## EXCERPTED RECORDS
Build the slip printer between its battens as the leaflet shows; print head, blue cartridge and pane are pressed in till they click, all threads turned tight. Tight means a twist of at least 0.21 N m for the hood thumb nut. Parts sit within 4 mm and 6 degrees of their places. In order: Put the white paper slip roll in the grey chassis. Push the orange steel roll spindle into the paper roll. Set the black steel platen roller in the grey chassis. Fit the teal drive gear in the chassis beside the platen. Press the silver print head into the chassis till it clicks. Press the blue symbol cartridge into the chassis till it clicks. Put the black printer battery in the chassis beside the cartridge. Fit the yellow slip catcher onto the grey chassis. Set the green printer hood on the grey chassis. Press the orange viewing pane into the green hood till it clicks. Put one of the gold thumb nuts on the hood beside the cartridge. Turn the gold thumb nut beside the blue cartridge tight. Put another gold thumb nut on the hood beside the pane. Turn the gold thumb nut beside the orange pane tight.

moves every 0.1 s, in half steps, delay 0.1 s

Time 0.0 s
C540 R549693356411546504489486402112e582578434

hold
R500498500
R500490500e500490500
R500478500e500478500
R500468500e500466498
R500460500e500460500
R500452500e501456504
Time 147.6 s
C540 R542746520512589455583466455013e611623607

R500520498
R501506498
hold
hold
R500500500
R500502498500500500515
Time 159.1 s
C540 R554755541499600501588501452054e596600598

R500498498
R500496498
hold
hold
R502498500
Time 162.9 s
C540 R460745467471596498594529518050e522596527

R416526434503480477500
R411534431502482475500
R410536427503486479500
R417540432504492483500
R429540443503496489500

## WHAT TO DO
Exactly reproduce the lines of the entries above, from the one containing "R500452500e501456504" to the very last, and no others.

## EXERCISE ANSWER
R500452500e501456504
Time 147.6 s
C540 R542746520512589455583466455013e611623607

R500520498
R501506498
hold
hold
R500500500
R500502498500500500515
Time 159.1 s
C540 R554755541499600501588501452054e596600598

R500498498
R500496498
hold
hold
R502498500
Time 162.9 s
C540 R460745467471596498594529518050e522596527

R416526434503480477500
R411534431502482475500
R410536427503486479500
R417540432504492483500
R429540443503496489500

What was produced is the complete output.